Stimulus money for public works is contracted out to private enterprise.



yep, all those "shovel ready" jobs
Posted by Rex
Here, there, and nowhere
Member since Sep 2004
66001 posts
Posted on 5/19/14 at 5:41 pm to
I see several miles of interstate highway lanes here in Baton Rouge that didn't exist before Obama's stimulus package.

I believe a Keynesian approach to economic stagnation and recession is OBVIOUSLY valid, as proven by the WPA and then WWII spending, and as I'm proceeding to demonstrate in my Hunkydoria thread.

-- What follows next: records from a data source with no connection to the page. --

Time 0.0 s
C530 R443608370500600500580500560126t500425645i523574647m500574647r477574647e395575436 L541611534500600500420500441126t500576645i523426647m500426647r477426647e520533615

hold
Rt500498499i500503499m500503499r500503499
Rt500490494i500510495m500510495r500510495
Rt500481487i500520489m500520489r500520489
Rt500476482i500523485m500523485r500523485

This post was edited on 5/19/14 at 5:44 pm
Posted by goatmilker
Castle Anthrax
Member since Feb 2009
64368 posts
Posted on 5/19/14 at 5:50 pm to
I see hundreds of thousands of unemployed that had jobs before BHO.
I see miles and miles more to go before our economy recovers from BHO.
I see miles to go before we fix what ACA and BHO has wrought.
I see miles to go before the majority feel good about the economy and this country BHO has delivered after 6 years.
You stare at those
quote:

several miles of interstate highway
we will look at the long road ahead.
Posted by Rex
Here, there, and nowhere
Member since Sep 2004
66001 posts
Posted on 5/19/14 at 5:54 pm to
The Obama stimulus package kickstarted 51 straight months of private sector job growth after he inherited the worst recession since the 1930's.

What was George Bush's record on job creation again?